Second, and more importantly, I do believe that seriality is a dominant mode of cul-
tural practice that has been inadequately studied and theorised. Thus, I encourage us
to consider seriality writ large beyond what we more narrowly look for with serialised
narrative, highlighting multiple forms of continuities and various structures of gaps. So
while not everything is a serial, I do believe that everything might well be serialised, if
we examine its cultural production, reception, and circulation. I hope that by adopting
this broader notion of operational seriality, we can draw productive connections across
forms, media, contexts, and disciplines, and prompt an ongoing conversation.

Notes
1. For examples of anthologies, see Harrigan and Wardrip-Fruin (2009); Allen and van den
Berg (2014); Kelleter (2017); for monographs, see Kelleter (2014); Mittell (2015); Higgins
(2016). Among the many prominent conferences focused on seriality over the past decade
are the Serial Forms Conference (University of Zurich, 2009), Thinking Serially (CUNY,
2015), Popular Seriality International Conference (University of Göttingen, 2013), and
Seriality, Seriality, Seriality (Freie Universität, Berlin, 2016), with the latter two sponsored
by the six-year Germany-based international Popular Seriality Research Unit, which the
author was affiliated with.
2. See <http://victorianserialnovels.org/> (last accessed 1 November 2017).

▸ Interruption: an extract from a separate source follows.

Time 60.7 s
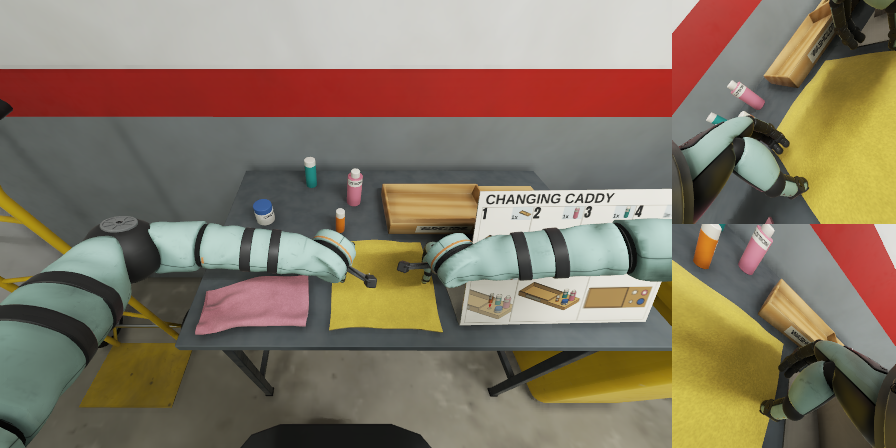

3. Like novels in a longer series such as ‘Harry Potter’, the gaps between seasons of a full-drop
series constitute the seriality of programmes such as House of Cards; these long gaps between
full-dropped seasons are quite distinct from the rhythms and experiences of weekly serialised
programmes.
4. In a 2016 BBC critics’ poll of the best films of the twenty-first century, Mulholland Drive
was ranked no. 1, and Boyhood was ranked no. 5. See <http://www.bbc.com/culture/
story/20160819-the-21st-centurys-100-greatest-films> (last accessed 2 November 2017).